Machine Learning in Elixir: Semantic Search
30 minutes readOne of the most widely discussed subjects on the internet these days is AI/ML and how it might finally mark the end of developers. Yikes! If we ignore the latter and just focus on the subject itself, we’ll find that there are numerous interesting ways our traditional applications can benefit from it. Take search, for example: I am looking to buy a book I found at a friend’s place. Is it fair that I have to remember the title in sequence? Or memorize the author’s first and last name? What if the title is “A comedic science fiction series” and for some reason, I remember it as “Comical fictional series”? Surely, the search engine should be smart enough to help me here.
In this article, we’ll examine semantic search with the case study of an online library that allows users to search for their favorite books. Then we’ll discuss how it significantly improves user experience when compared to traditional full-text search. To follow along, you’ll need:
-
Elixir
1.15+
and ErlangOTP 26+
installed on your machine. - Livebook. All code examples will be executed in livebook.
- A running installation of qdrant vector database. More about this a bit later.
Semantic Search
Unlike lexical or full-text search, semantic search interprets the meaning of the phrases and tries to understand the context of the search query. It generally results in better search experiences and information discovery since users can find relevant results that were not even intended. So how does it work? Unstructured data such as text, images, and videos are converted into vector embeddings using suitable machine learning models. Vector embeddings are just numerical representations of data points in a high-dimensional space. Think of data points as rows (not technically correct, but paints a picture), and high-dimensional as data with a large number of attributes. These definitions are not super important for this article, so we won’t dive deep into them. All we need to know is that for semantic search to work, we must convert our unstructured data, such as the list of books in the library, into vector embeddings.
What is a vector?
At its core, a vector is just a numeric representation of data, usually as multidimensional arrays. They are structured and provide a mathematically sound way to process information and find relationships between them. As an example, encoding the text “hello world” as a vector could produce this:
[-0.0769561156630516, 0.041262976825237274, -0.015120134688913822, 0.10748669505119324,
0.006940742023289204, 0.015106401406228542, -0.0031795059330761433, ...]

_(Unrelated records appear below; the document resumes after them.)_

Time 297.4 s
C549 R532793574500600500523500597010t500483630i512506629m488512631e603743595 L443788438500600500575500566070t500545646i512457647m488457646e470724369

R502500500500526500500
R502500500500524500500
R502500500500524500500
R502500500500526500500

Of course, the size and output will depend on the model used for encoding.
Vectors can be sparse or dense. A sparse vector usually contains many zero values which make them more computationally efficient than the dense vectors, where all values are non-zero. The benefit of dense vectors is that they can capture nuances better (e.g., identifying synonyms in search queries) than sparse vectors.
At this point, we have established two things:
- We need to convert our list of books from strings (or maps) to vector embedding;
- We need to store these embeddings in a way that makes them easily queryable.
Storing vector embedding
The choice of storage solutions for vector embeddings depends on a number of factors, not purely technical ones.
-
If you already have a database like postgres, you could install the
vector
extension and store your embeddings directly. - You could also use a vector database purposely built for semantic search, recommendations, classifications and other machine learning solutions.

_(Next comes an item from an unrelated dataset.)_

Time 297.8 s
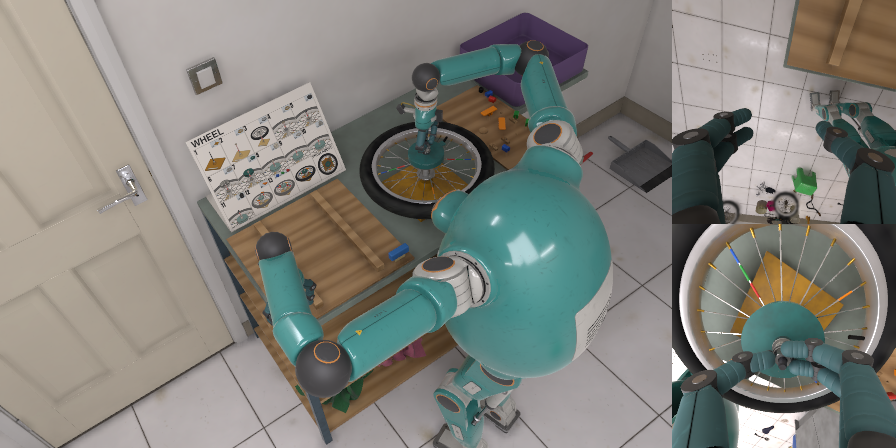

In this article, we’ll use a vector database, and the preferred candidate is QDrant primarily due to familiarity.
It’s finally time to write some code. Open up a new livebook notebook, and install the following dependencies:
Mix.install([
{:req, "~> 0.5.7"},
{:bumblebee, "~> 0.6.0"},
{:exla, "~> 0.9.2"},
{:nx, "~> 0.9.2"}
])
We need to setup our database. Create a docker-compose.yml
file with the following content anywhere on your computer (not inside livebook)
services:
qdrant:
image: qdrant/qdrant
ports:
- "6333:6333"
- "6334:6334"
volumes:
- "./qdrant_storage:/qdrant/storage:z"
and then run docker compose up -d
. With any luck, qdrant should be running on port 6333
and you can view the dashboard at http://localhost:6333/dashboard
.
Now that the DB is up and running, we need a small abstraction to access it conveniently and Qdrant database exposes an http api on port 6333
for all operations.
Create a new Elixir cell in livebook and add the following code:
defmodule DB do
@db_config [
base_url: "http://localhost:6333/collections",
headers: ["content-type": "application/json"]
]
def create_collection(name, opts = %{}), do: put_request("/#{name}", opts)
def write(collection, points), do: put_request("/#{collection}/points", %{points: points})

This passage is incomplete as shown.